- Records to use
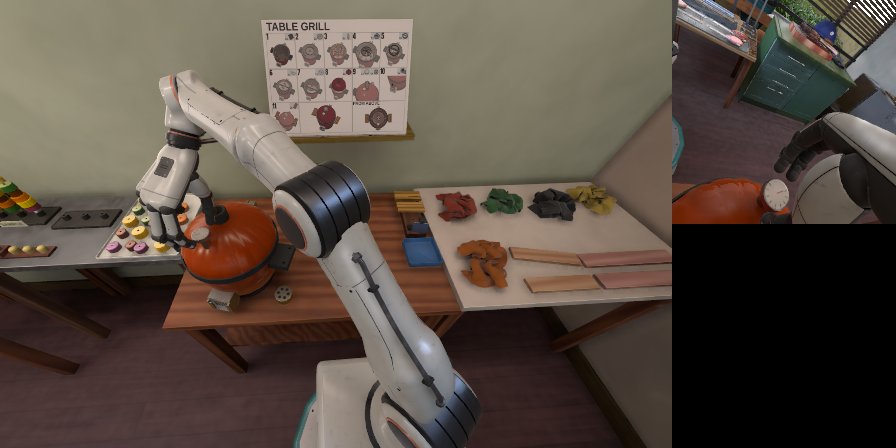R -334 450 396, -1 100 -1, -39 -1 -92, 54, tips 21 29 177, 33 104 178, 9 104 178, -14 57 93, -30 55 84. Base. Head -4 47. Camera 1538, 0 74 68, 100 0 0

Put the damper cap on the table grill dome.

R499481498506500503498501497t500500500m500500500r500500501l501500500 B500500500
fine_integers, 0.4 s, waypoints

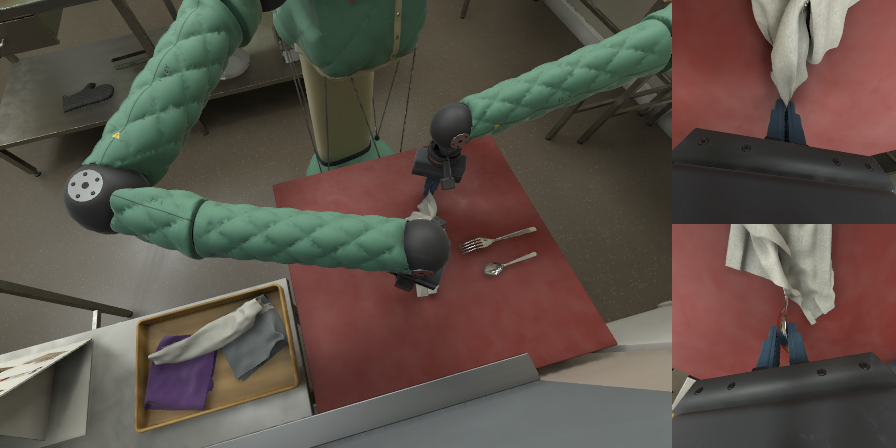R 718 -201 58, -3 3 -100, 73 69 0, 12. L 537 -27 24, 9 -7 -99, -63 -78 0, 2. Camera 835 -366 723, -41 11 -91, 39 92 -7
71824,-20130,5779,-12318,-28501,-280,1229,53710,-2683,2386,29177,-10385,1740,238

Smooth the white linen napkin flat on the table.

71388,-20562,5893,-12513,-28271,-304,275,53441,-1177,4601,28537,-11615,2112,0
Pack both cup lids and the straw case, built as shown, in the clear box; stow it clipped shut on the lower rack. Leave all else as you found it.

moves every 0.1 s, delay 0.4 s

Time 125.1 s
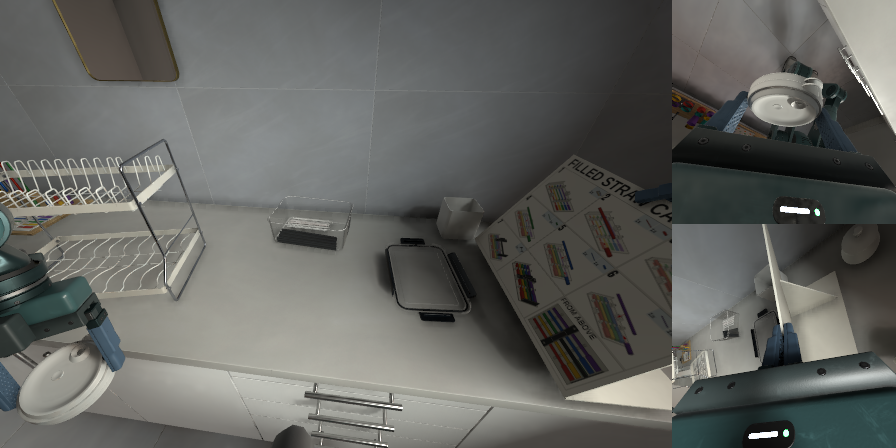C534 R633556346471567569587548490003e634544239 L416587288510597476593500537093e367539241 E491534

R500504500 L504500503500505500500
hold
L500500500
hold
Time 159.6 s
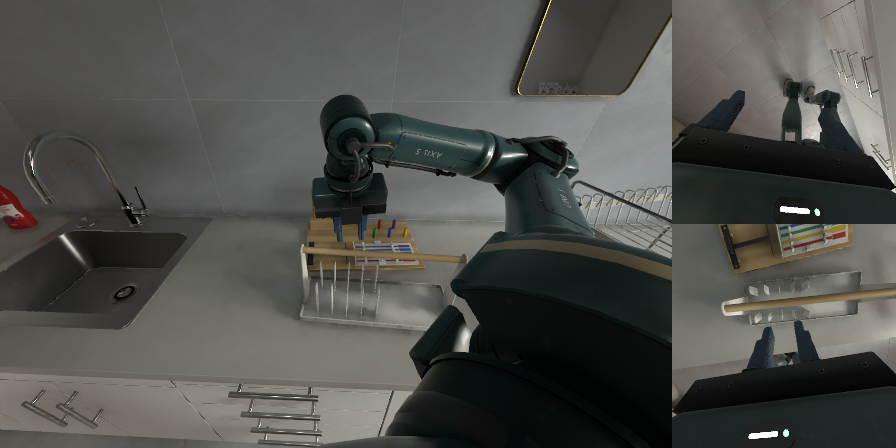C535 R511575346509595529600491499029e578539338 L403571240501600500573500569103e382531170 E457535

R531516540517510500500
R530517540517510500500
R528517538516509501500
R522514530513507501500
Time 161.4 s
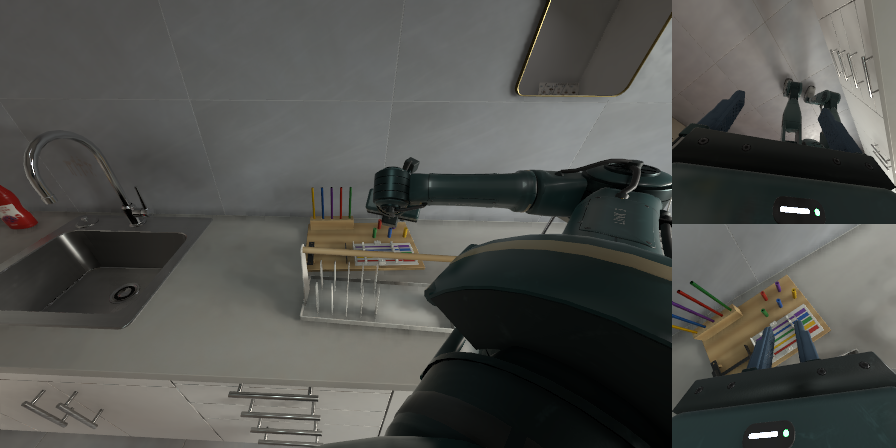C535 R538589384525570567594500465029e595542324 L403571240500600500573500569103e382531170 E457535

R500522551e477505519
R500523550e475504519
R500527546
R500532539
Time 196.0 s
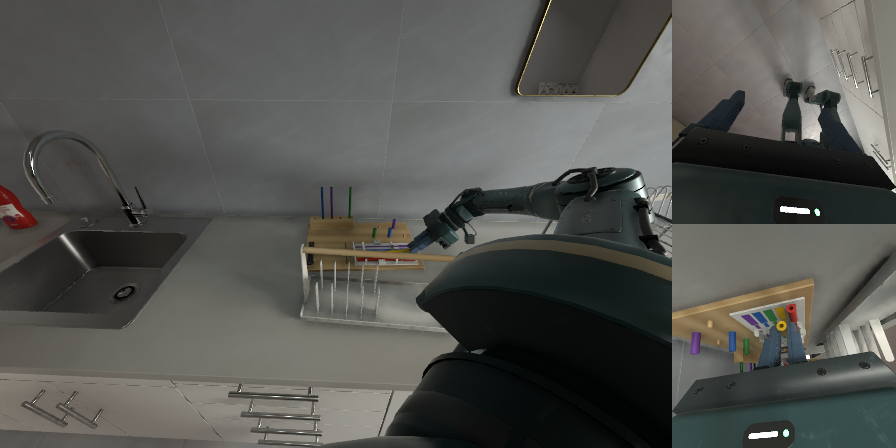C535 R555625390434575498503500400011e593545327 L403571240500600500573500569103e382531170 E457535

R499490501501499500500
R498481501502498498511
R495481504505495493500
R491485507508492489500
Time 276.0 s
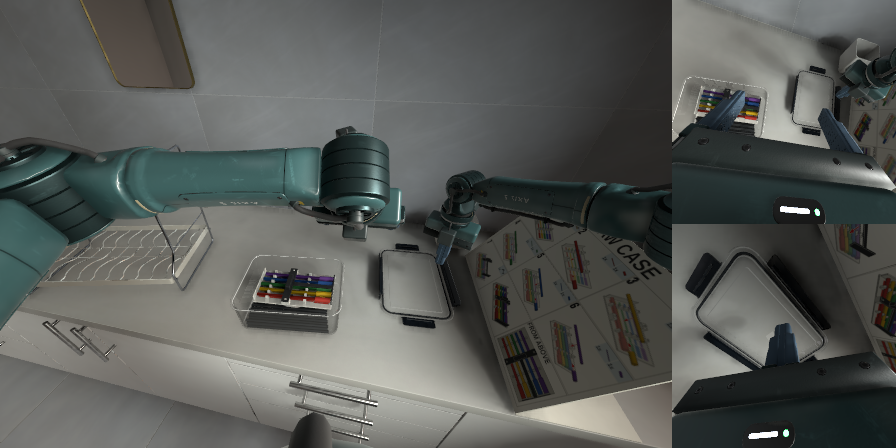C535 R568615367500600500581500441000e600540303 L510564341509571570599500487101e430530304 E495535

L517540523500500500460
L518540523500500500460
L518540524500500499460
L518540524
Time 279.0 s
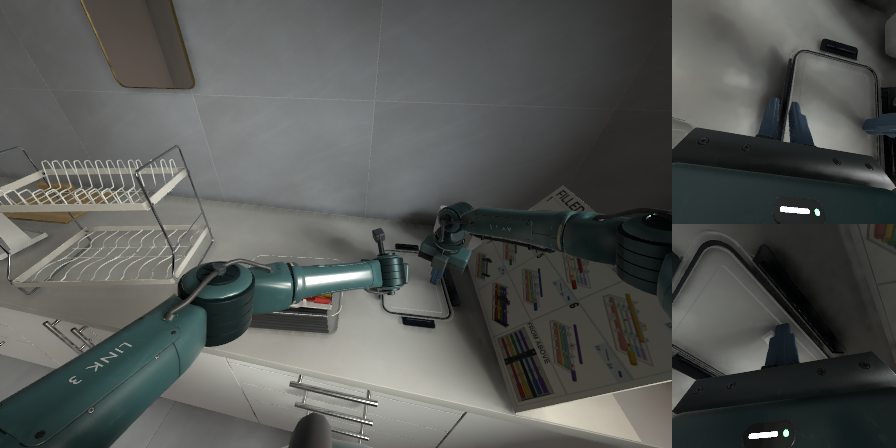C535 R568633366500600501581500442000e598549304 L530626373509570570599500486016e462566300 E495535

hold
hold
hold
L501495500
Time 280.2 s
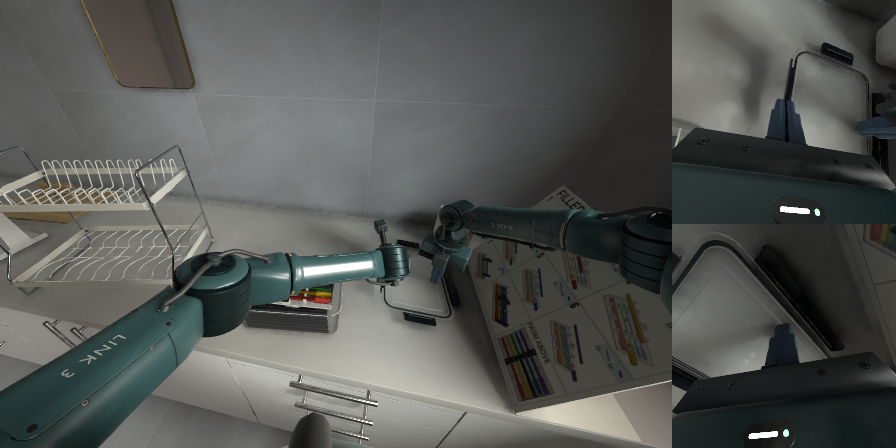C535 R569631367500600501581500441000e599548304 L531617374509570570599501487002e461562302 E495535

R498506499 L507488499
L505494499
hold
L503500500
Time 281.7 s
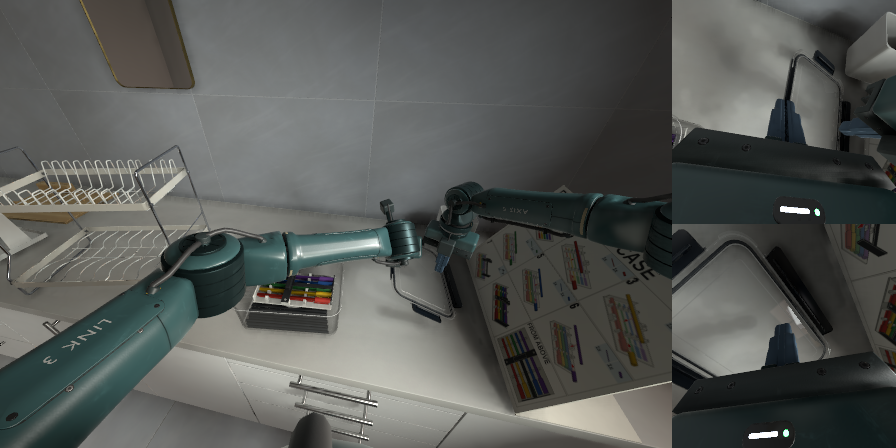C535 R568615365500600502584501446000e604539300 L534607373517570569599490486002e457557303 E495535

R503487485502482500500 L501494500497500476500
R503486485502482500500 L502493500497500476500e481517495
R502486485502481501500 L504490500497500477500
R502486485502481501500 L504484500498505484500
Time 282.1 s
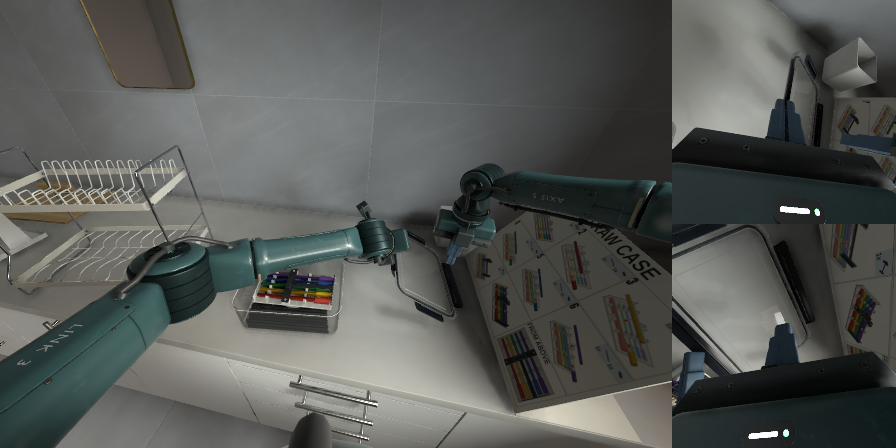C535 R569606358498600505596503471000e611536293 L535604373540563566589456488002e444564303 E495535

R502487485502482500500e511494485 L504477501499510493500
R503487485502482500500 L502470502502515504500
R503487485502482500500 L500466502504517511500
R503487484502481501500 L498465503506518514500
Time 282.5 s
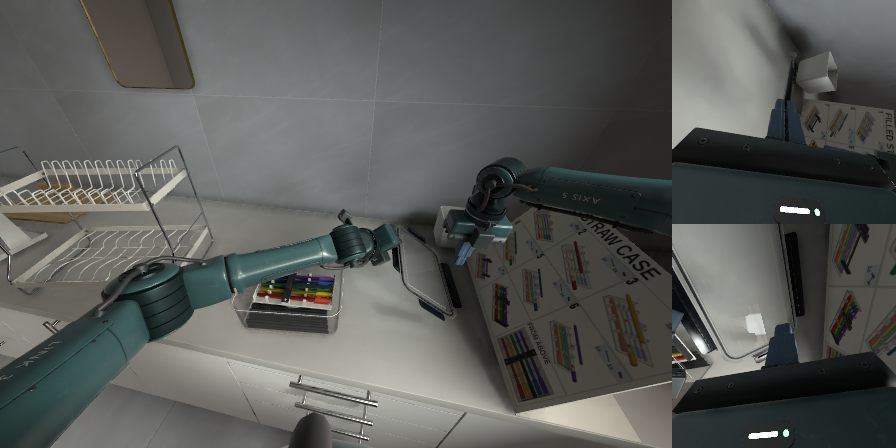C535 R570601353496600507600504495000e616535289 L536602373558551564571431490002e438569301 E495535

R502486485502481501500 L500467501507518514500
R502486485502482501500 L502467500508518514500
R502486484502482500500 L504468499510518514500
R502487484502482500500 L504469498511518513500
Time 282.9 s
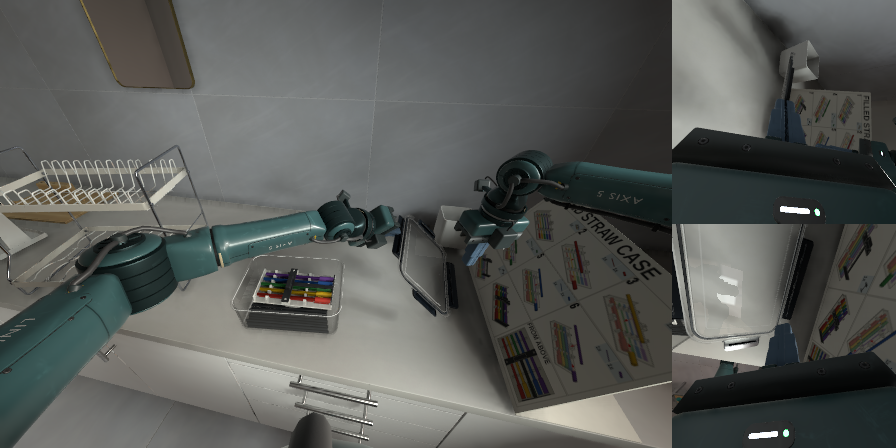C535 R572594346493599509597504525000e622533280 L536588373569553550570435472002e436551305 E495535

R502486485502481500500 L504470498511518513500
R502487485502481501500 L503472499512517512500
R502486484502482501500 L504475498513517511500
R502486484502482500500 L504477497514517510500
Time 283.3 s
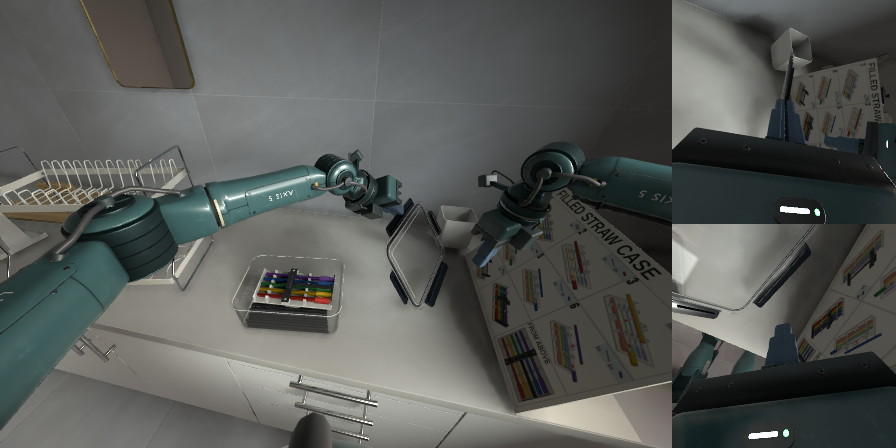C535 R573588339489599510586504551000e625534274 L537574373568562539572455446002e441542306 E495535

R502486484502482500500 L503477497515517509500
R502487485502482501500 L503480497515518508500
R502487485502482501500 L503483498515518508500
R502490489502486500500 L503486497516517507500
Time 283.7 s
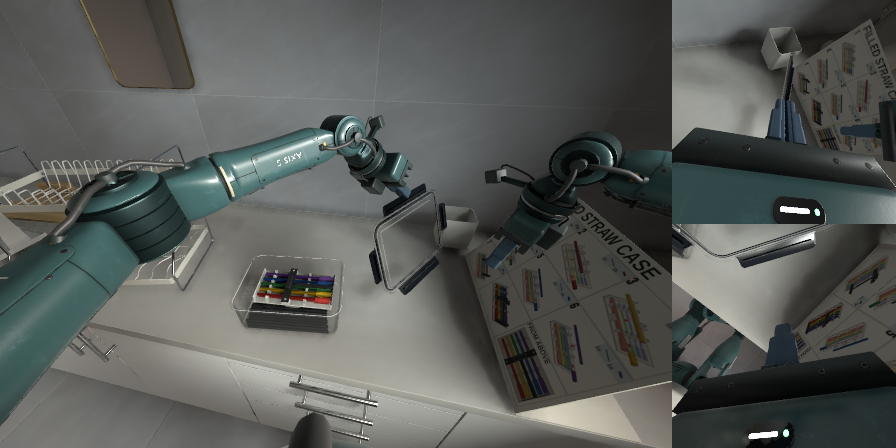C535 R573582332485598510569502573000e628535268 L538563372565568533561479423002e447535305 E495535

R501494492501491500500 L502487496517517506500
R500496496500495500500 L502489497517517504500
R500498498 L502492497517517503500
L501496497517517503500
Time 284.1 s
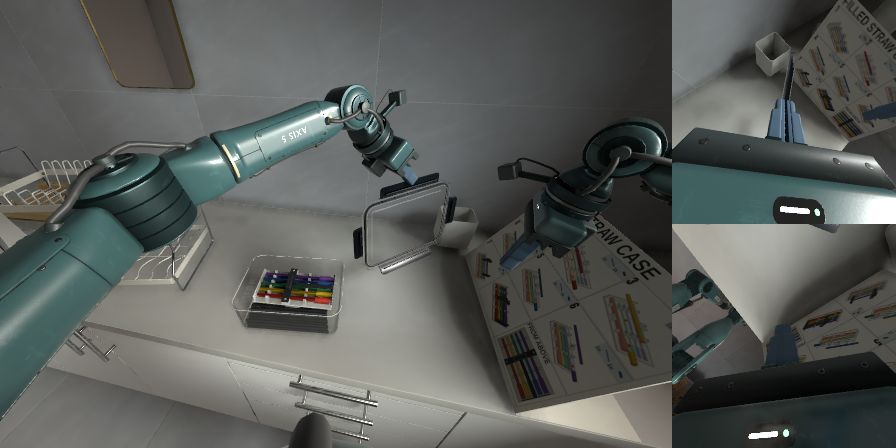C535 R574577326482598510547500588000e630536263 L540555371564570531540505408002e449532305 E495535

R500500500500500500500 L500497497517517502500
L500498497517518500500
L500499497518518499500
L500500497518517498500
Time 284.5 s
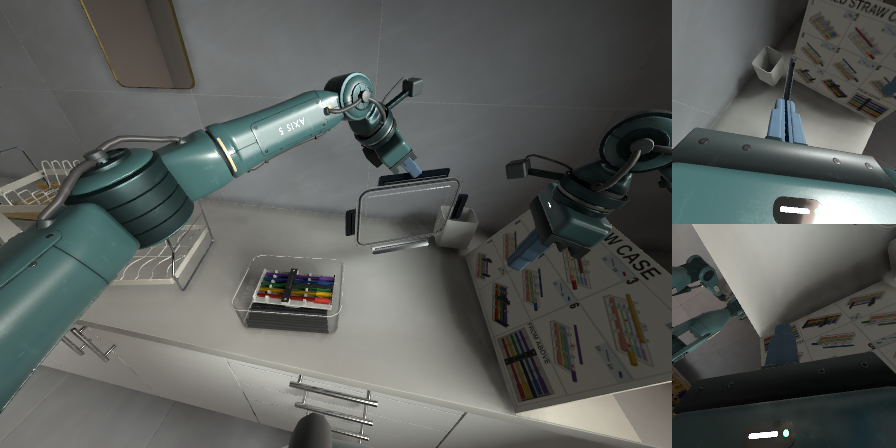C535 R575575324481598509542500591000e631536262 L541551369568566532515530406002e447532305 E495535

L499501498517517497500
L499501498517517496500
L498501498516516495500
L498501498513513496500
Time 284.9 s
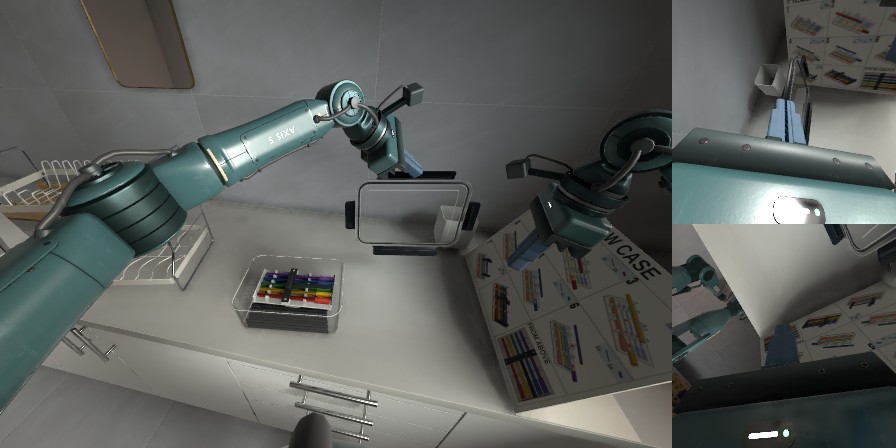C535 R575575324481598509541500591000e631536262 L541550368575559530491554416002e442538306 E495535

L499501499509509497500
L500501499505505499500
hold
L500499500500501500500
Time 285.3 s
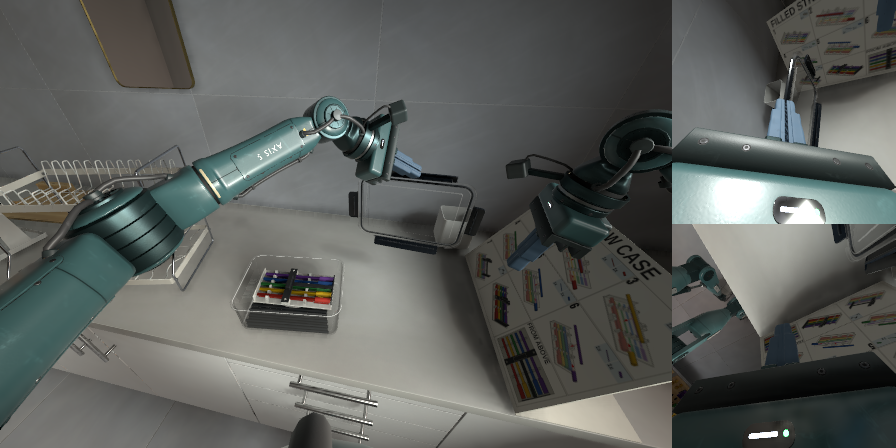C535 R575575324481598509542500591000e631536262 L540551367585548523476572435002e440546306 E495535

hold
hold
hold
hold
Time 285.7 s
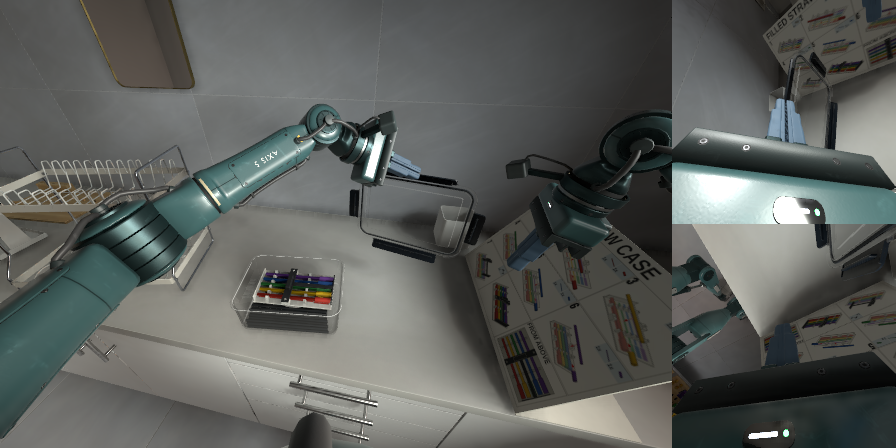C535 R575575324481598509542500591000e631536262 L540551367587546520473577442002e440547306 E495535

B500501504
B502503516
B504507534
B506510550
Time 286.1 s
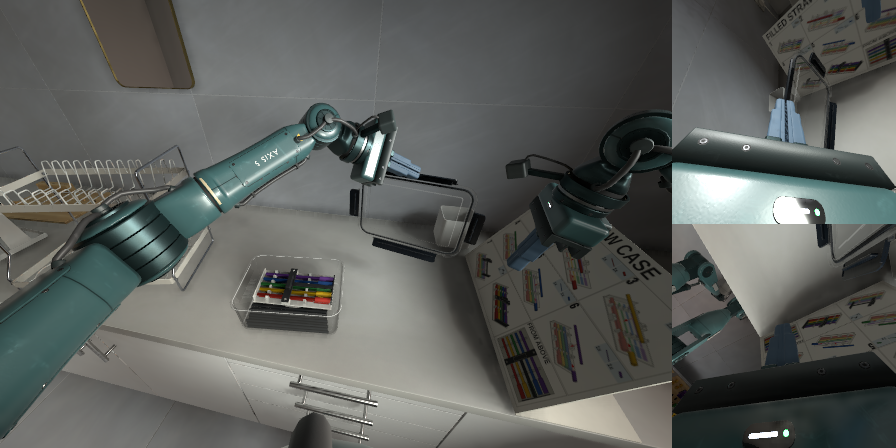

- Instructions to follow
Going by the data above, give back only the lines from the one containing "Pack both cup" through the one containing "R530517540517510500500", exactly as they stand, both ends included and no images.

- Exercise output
Pack both cup lids and the straw case, built as shown, in the clear box; stow it clipped shut on the lower rack. Leave all else as you found it.

moves every 0.1 s, delay 0.4 s

Time 125.1 s
C534 R633556346471567569587548490003e634544239 L416587288510597476593500537093e367539241 E491534

R500504500 L504500503500505500500
hold
L500500500
hold
Time 159.6 s
C535 R511575346509595529600491499029e578539338 L403571240501600500573500569103e382531170 E457535

R531516540517510500500
R530517540517510500500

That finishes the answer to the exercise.